On 19 January 2024, the Baku Court of Appeal considered the appeal against Gasimova’s arrest and rejected it. On 25 January, the Khatai District Court refused to transfer her to house arrest.

On 7 March 2024, the Khatai District Court extended her detention by three months. Appeals filed by the defense were rejected. Subsequent motions to change the preventive measure to house arrest were also denied. On 10 June 2024, the court extended her detention by another two months. On 10 August 2024, the detention was extended by one month and seven days. Appeals against these decisions were rejected.

On 19 August 2024, the charges were aggravated, and new accusations were brought under additional articles of the Criminal Code.

On 17 December 2024, the trial of the management and journalists of Abzas Media, as well as Hafiz Babali and Radio Free Europe/Radio Liberty contributor Farid Mehralizade, began. During the trial, Gasimova denied all charges and linked her arrest to her journalistic work. Motions for house arrest were rejected.

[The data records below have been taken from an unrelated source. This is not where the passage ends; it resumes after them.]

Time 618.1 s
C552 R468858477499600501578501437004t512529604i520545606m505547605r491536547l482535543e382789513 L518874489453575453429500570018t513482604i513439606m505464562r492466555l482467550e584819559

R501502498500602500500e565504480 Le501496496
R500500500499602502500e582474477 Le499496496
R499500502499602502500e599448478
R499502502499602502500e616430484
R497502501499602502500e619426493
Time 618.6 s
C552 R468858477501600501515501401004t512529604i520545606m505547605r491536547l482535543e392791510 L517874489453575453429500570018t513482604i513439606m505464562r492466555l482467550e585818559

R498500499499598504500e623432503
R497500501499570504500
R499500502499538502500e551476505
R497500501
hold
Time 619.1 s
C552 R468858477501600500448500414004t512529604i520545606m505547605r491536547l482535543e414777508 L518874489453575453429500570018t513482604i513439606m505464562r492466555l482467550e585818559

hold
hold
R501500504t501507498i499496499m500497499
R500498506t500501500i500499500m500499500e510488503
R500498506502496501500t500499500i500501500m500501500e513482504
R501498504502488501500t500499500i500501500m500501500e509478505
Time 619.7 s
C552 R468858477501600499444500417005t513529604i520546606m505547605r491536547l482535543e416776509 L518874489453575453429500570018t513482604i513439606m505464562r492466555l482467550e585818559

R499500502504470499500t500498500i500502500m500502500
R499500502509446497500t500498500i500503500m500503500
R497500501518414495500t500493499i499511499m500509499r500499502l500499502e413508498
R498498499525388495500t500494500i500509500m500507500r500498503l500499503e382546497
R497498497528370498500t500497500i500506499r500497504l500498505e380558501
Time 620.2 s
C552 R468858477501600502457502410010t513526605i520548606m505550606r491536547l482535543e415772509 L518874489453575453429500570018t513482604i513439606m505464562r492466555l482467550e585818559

=== Sentencing and time in prison ===
On 20 May 2025, Prosecutor Rauf Malishov requested a sentence of 11 years of imprisonment. On 20 June 2025, the Baku Court on Grave Crimes sentenced Gasimova to eight years in prison. In July 2025, Gasimova undertook a hunger strike in solidarity with fellow prisoner Ulvi Hasanli. At the time, she also reported poor living conditions, including unclean cells, lack of ventilation, lighting, and shower facilities, and lack of access to a telephone to speak to family.

In August 2025, the Baku Court of Appeal began reviewing appeals. By a decision dated 9 September 2025, the eight-year sentence was upheld.

== International attention ==
Following Gasimova’s arrest, the head of the European Union Delegation to Azerbaijan, Ambassador Peter Michalko, and the OSCE Representative on Freedom of the Media, Teresa Ribeiro, strongly condemned the arrests of journalists in the country.

The International Federation of Journalists (IFJ) and the European Federation of Journalists (EFJ) issued a joint statement describing a disturbing wave of arrests and repression against independent journalists and media in Azerbaijan. U.S. Senator and Chairman of the Senate Foreign Relations Committee Ben Cardin called on Baku to release political prisoners.